There has been debate about whether explicit or implicit (recruiting declarative and procedural systems respectively) instructions yield better results in grammar intervention of children with SLI. Some language therapy techniques use predominantly explicit approaches (e.g. using shapes and colours to teach grammatical relations), which could capitalize on strengths in their declarative system (for review see Ebbels, 2013). Our findings, however, cast outside doubts on whether explicit grammar teaching is the best strategy for the following two reasons. First, children with SLI’s declarative memory is at its best only when explored more incidentally, that is, when children with SLI intentionally attempt to process information (i.e. associations in the present study) they are not as effective. Second, grammar relations in natural language are probabilistic, which makes them well suited for learning by the implicit memory system. There is certainly a need for more exploration in this direction. For example, it may be preferable to recruit the system that is readily made for learning grammar, i.e. the procedural system. Clinical experiments that contrast the effectiveness of grammar training in children with SLI using implicit and explicit methods would help us address this important issue.

At least two open questions are ripe for future investigation. First, if examining procedural and declarative systems separately does not reveal any trade-off, would it be more informative to engage the systems simultaneously in a single task (such as artificial language learning), where they can compete for learning? If we could find a way to quantify the contribution of each system, we may find more evidence of a trade-off.

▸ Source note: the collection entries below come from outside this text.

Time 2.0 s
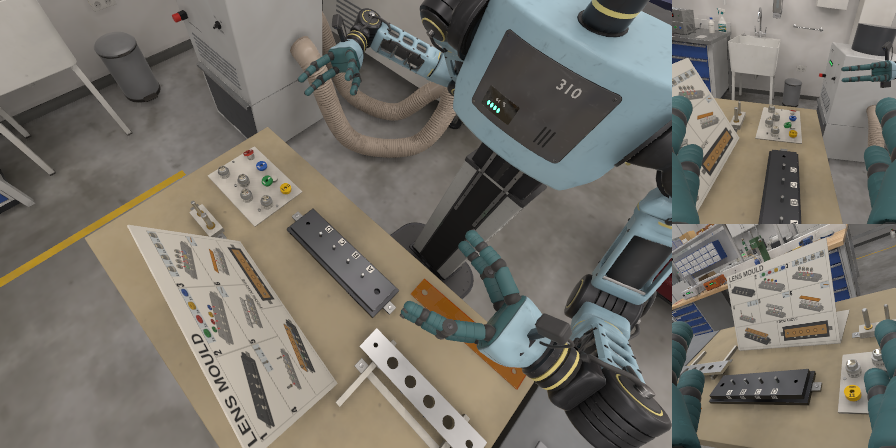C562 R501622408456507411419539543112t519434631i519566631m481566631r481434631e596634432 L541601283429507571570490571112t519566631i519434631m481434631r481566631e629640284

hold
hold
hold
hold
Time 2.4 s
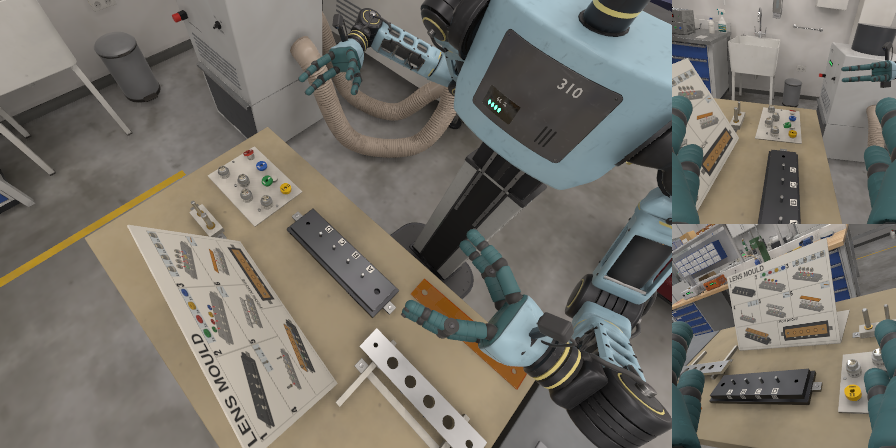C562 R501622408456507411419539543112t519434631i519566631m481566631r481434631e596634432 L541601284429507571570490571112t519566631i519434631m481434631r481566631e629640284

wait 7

Poll et al. (2015) attempted this approach with some success by designing an experiment that engaged both the systems in natural language.

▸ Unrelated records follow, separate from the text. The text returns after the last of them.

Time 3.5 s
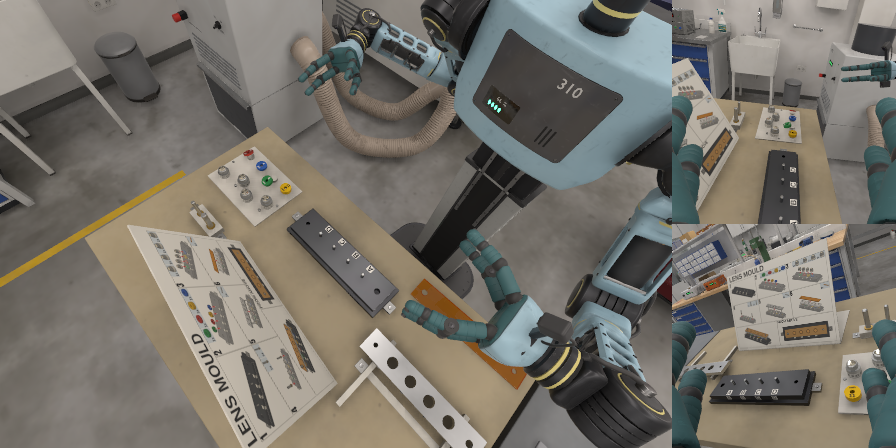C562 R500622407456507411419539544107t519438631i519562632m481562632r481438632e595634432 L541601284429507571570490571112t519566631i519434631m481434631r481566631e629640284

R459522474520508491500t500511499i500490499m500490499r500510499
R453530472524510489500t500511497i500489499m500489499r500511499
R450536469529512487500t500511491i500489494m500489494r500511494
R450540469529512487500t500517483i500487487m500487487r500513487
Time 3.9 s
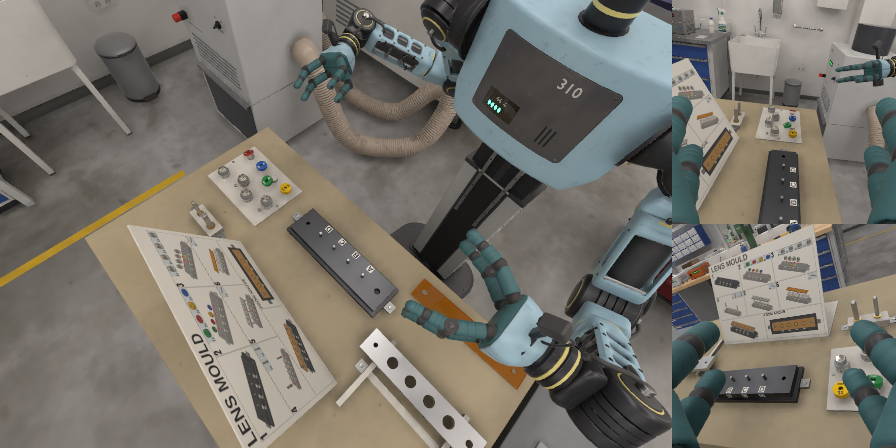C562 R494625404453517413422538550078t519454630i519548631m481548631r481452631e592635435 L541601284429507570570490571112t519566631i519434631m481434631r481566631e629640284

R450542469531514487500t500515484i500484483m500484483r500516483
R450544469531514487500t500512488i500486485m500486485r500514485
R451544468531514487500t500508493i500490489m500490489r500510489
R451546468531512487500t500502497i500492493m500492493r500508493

Second, we need studies that explore the nature of procedural deficits in SLI. Lum et al. (2014) reviewed work on studies that examined procedural memory using SRT and showed that sequence learning in SLI got better as a function of age and number of trials in the SRT task. To explore their nature of the procedural deficit further, at least two types of deficit within the procedural sequence learning mechanism could be worth examining. One possibility is an ‘efficiency deficit’ which assumes that the full range of the procedural learning is functional but inefficient. In which case, repeated exposures to procedural specific information (such as less predictable but linked elements in grammar, ‘a’ predicts ‘b’ only if the interelements are ‘x’ and ‘y’) would result in improved learning. Another, a ‘capacity deficit’ where the mechanism is limited in its range. In which case, despite repeated exposures to procedural specific information the learning saturates well before average. Such studies will closely tie the procedural deficits to nature of language being learned because procedural complexity varies both within and across language structures.